Five days of glucocorticoid treatment with prednisone to treat COPD flare-ups was as good as the standard 14 days, but with fewer chances for adverse side effects, they said.
"We wanted to show that a shorter period of treatment was not less effective than 14 days," said lead researcher Dr. Jorg Leuppi, with the department of medicine at the University Hospital of Basel.
The shorter course of treatment had the same outcome as the longer course of treatment, the study found. "There is exactly the same time to recovery and exactly the same number of re-exacerbations," Leuppi said.
In addition, the shorter course of treatment meant fewer side effects from the drug, such as increased blood pressure and elevated blood sugar, he said.
The report was published May 21 in the online edition of the Journal of the American Medical Association to coincide with its Tuesday presentation at the American Thoracic Society meeting in Philadelphia.
COPD is a progressive disease involving bronchitis and emphysema -- often tied to smoking -- that makes it hard for patients to breathe. Patients periodically have flare-ups or exacerbations, when symptoms are at their worst.
Prednisone is a glucocorticoid pill that acts as an anti-inflammatory. Since a generic version is available, it is a relatively low-cost therapy.
"COPD exacerbations, which are the leading cause of medical hospitalization in the U.S. and elsewhere, can be treated with a five-day course of prednisone, which is a corticosteroid, not 10 to 14 days as recommended by most national and international guidelines," said Dr. Don Sin, a professor of medicine at the University of British Columbia, in Vancouver, and co-author of an accompanying journal editorial.

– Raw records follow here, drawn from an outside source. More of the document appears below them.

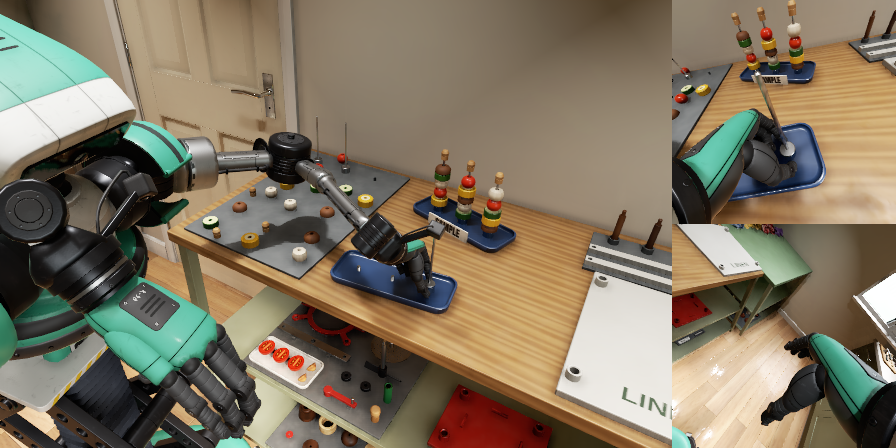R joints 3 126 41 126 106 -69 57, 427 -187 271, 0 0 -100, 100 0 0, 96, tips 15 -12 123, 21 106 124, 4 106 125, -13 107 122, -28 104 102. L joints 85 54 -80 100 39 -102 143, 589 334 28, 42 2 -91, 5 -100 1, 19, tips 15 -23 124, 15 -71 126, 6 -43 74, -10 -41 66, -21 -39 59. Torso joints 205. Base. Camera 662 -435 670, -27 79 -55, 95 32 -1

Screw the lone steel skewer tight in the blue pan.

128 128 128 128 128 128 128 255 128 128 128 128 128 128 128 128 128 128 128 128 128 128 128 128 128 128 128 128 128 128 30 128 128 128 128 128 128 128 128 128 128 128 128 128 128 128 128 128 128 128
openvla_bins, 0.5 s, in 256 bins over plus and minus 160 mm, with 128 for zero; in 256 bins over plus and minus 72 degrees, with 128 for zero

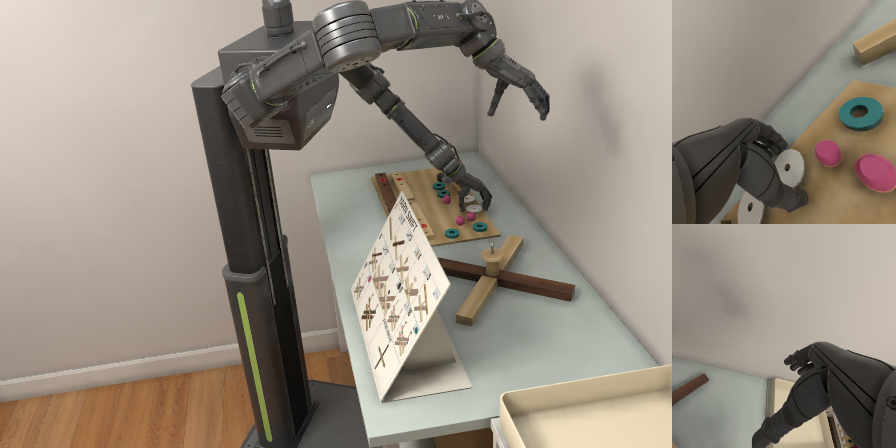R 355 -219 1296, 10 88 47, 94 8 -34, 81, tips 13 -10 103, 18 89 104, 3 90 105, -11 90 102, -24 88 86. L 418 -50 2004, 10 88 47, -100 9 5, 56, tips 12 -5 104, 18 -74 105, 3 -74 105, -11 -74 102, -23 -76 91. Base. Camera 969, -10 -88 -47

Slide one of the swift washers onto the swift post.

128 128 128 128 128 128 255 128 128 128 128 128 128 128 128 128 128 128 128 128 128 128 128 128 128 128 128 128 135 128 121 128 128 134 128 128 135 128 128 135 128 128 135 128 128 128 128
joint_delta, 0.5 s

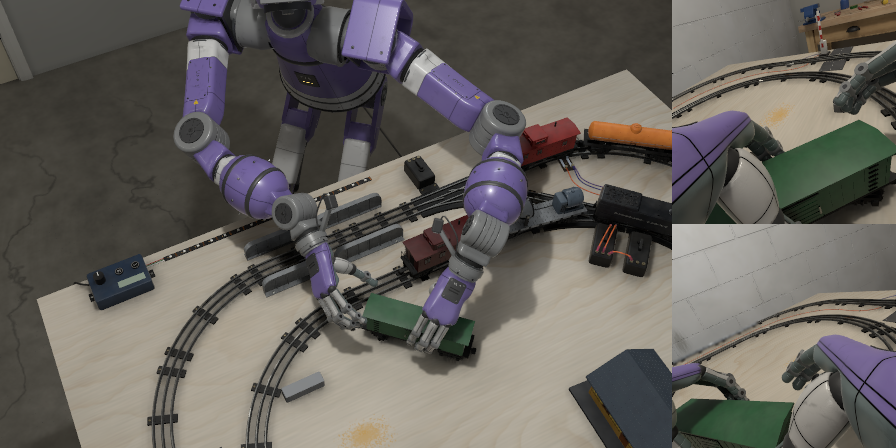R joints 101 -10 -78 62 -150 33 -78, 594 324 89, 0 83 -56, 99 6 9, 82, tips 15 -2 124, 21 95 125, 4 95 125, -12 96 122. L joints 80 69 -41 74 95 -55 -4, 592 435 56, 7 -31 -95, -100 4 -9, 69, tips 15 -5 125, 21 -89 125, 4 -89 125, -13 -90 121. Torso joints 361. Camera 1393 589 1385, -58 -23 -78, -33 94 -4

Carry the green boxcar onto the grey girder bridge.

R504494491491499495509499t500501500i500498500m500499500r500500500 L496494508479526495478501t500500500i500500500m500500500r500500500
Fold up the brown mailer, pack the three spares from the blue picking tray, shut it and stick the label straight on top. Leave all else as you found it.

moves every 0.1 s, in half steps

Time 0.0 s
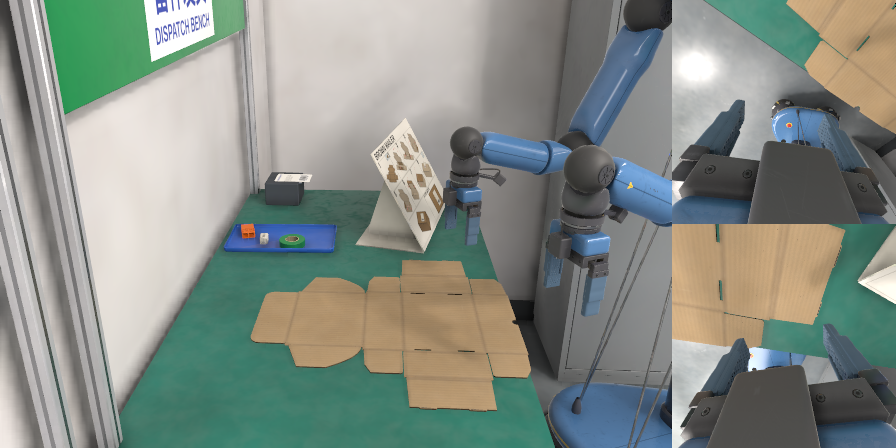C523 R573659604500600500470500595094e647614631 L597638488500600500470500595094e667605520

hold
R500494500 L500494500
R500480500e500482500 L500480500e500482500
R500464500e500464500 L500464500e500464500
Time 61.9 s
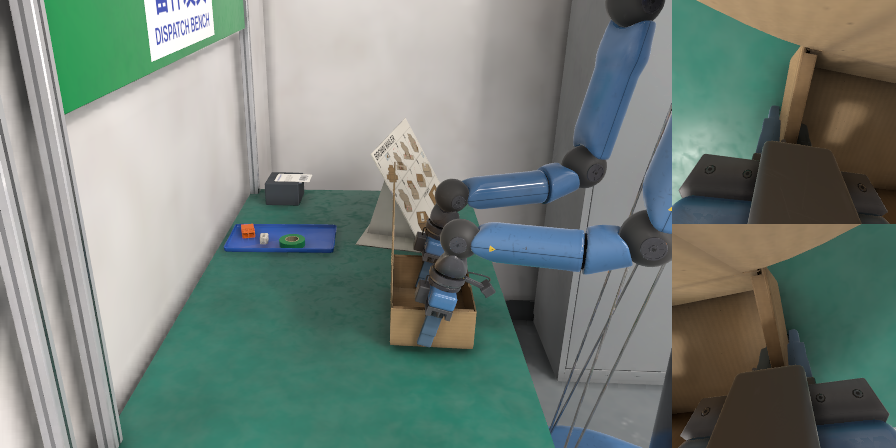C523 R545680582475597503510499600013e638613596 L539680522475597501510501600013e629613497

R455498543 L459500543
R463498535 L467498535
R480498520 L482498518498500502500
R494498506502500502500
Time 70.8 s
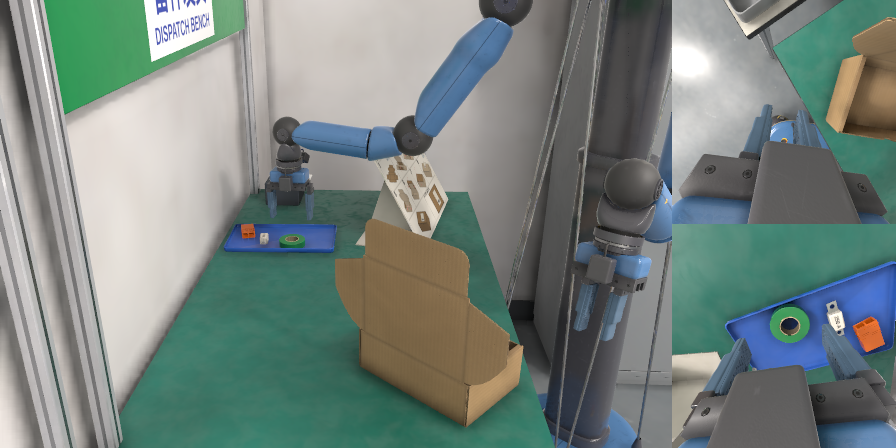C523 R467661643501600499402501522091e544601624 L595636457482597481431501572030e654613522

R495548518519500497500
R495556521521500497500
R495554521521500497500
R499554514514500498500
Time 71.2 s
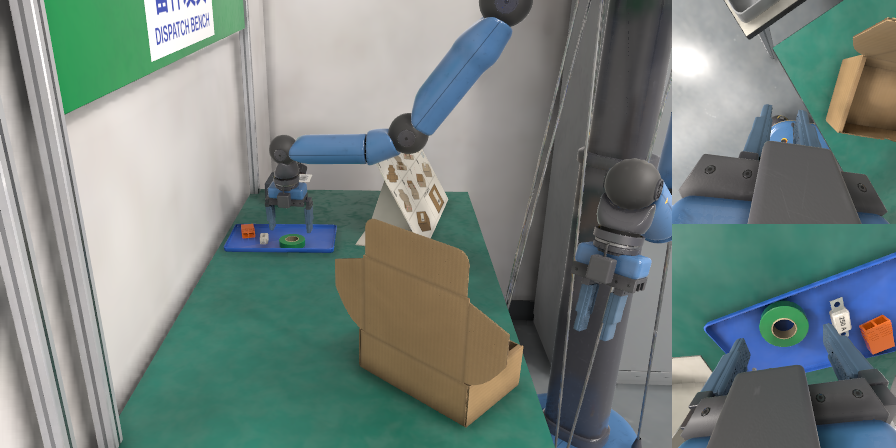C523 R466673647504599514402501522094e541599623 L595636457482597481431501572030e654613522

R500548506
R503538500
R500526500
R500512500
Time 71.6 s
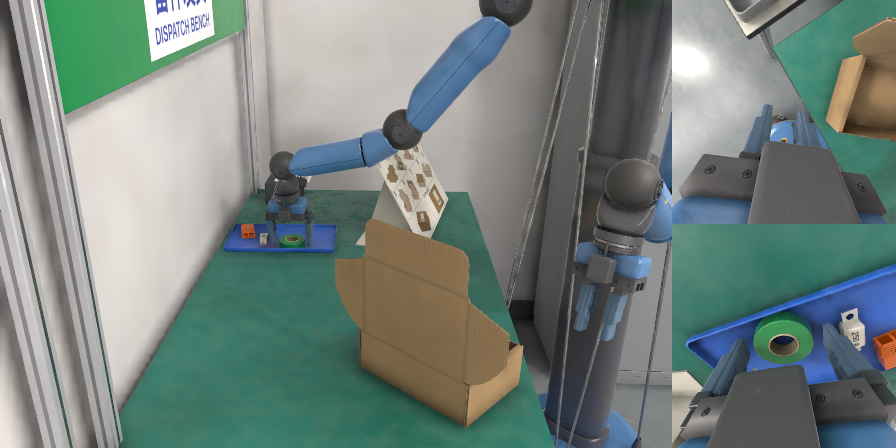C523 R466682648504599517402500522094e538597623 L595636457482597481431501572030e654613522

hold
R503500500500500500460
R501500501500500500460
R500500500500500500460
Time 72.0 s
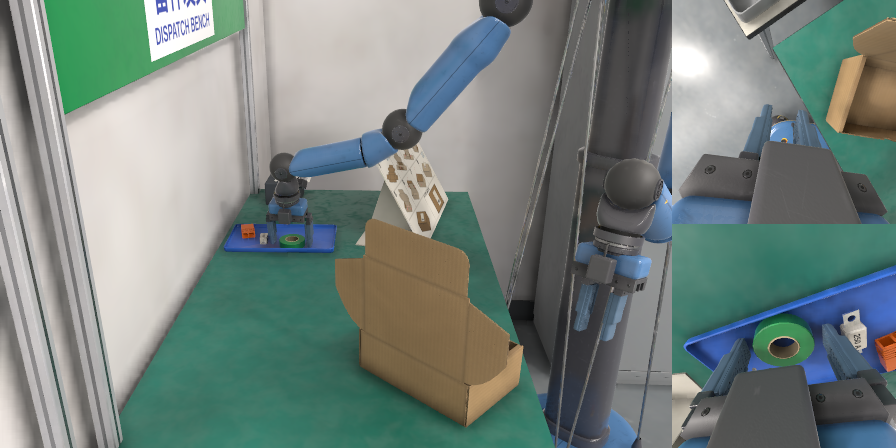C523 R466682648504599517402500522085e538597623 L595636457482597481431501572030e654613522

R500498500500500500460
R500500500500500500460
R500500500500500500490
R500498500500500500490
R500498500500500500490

Corticosteroids are highly toxic drugs, he said. "Thus, by using a five-day versus a 10- to 14-day [course], we will prevent many steroid-related complications -- such as diabetes, osteoporosis and adrenal insufficiency -- without sacrificing any of the benefits of steroids for management of COPD exacerbations," he said. "There is no rationale for giving more steroids than this."
For the study, Leuppi's team randomly assigned more than 300 patients suffering from an acute COPD exacerbation to daily doses of prednisone for either five or 14 days.

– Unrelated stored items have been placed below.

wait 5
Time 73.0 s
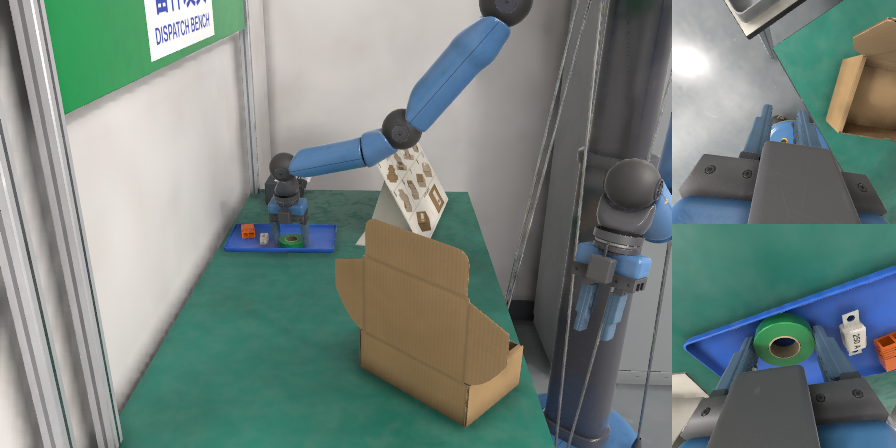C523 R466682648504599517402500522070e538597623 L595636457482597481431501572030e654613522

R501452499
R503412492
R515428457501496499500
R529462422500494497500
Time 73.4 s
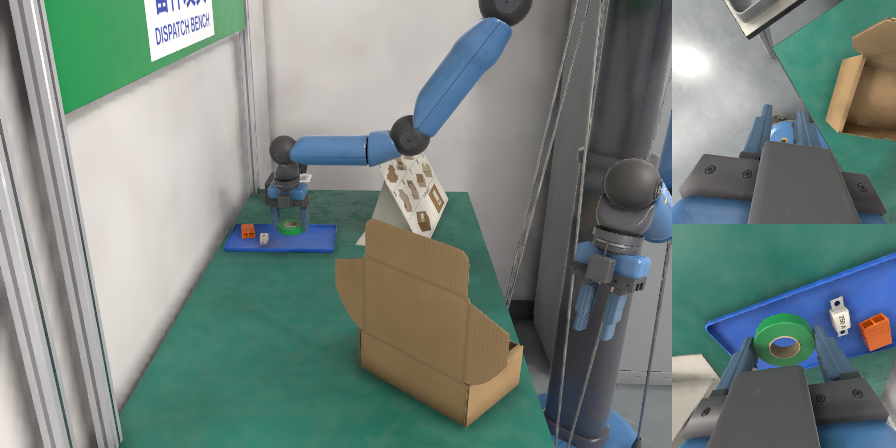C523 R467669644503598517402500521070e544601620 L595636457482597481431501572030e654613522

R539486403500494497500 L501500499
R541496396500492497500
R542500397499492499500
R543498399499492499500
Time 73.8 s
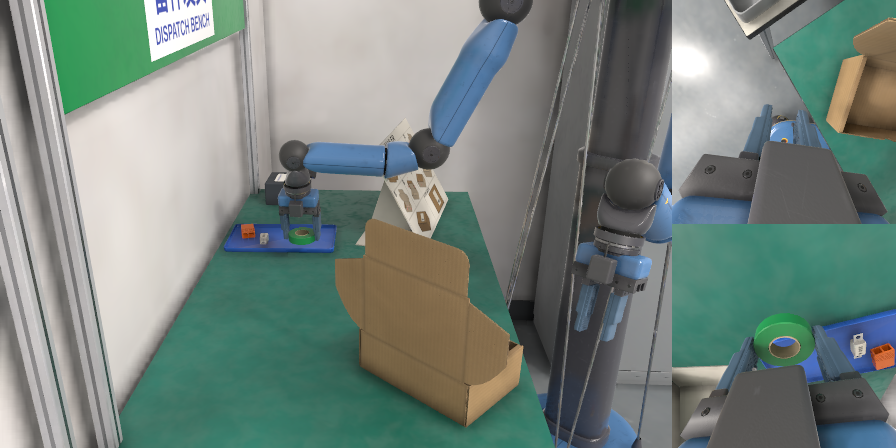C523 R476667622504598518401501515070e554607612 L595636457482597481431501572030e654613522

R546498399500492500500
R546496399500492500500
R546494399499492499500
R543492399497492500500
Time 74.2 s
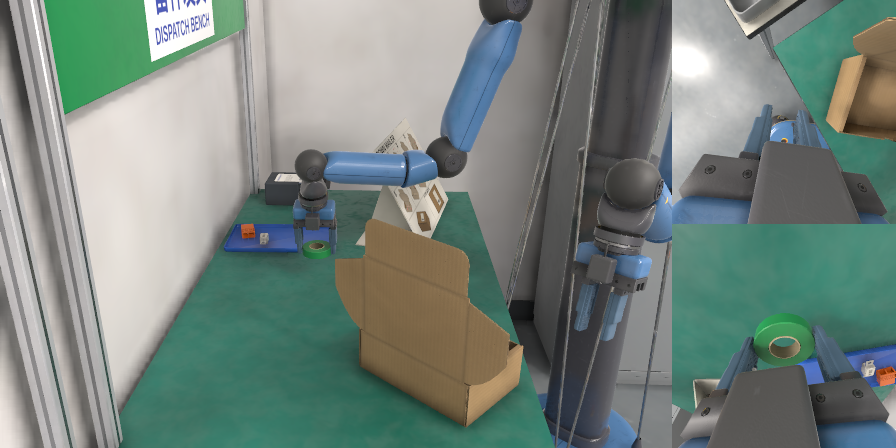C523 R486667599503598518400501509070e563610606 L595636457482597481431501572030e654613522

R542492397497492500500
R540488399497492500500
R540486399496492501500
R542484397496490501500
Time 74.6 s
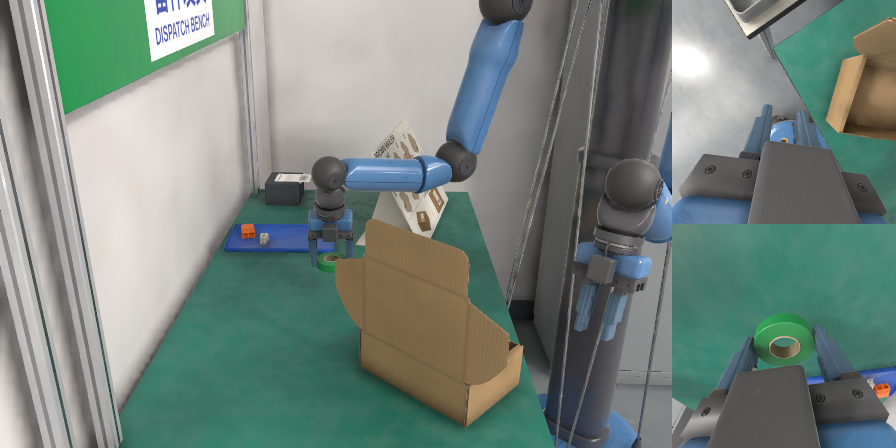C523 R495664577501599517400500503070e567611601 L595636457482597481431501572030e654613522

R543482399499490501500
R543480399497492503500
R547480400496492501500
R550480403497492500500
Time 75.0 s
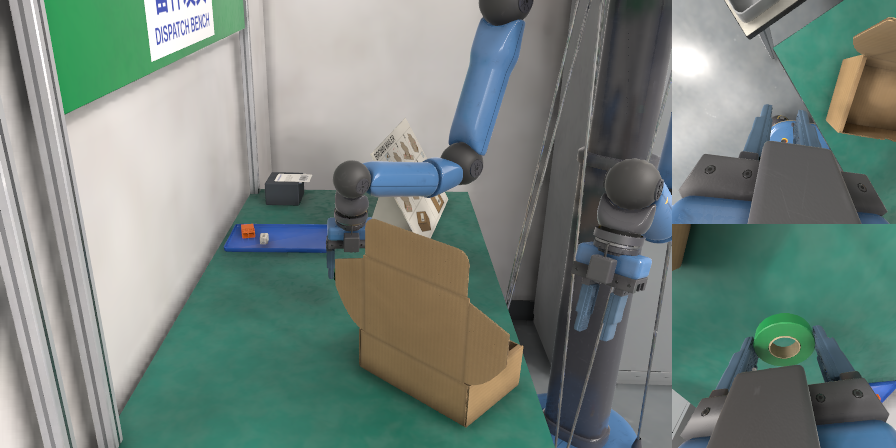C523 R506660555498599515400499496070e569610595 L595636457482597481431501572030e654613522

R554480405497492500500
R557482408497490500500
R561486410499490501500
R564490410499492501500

The goal of the study was to see whether either treatment resulted in fewer new exacerbations of COPD over six months.
The researchers found that prednisone treatment resulted in about the same number of patients having new bouts of COPD. Among those who got five days of therapy, 56 had a new bout within six months; 57 patients given 14 days of therapy had a new flare-up.
The average time to a new exacerbation of COPD was 43.5 days in the short-term treatment group and 29 days in the standard treatment group, the researchers said.

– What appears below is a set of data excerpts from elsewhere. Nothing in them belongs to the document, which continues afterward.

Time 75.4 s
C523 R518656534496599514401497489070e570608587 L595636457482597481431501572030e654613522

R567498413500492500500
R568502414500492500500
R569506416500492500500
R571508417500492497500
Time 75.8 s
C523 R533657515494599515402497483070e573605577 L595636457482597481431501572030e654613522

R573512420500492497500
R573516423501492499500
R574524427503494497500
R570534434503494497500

Dr. Len Horovitz, a pulmonary specialist at Lenox Hill Hospital in New York City, said that "while treatment with corticosteroids is often necessary in exacerbations of COPD, it has not been clear how long the treatment should be given."
"The authors found that a shorter duration of treatment with steroids was possible," he said. "The accompanying side effects were less, and total dose of steroids was less long term."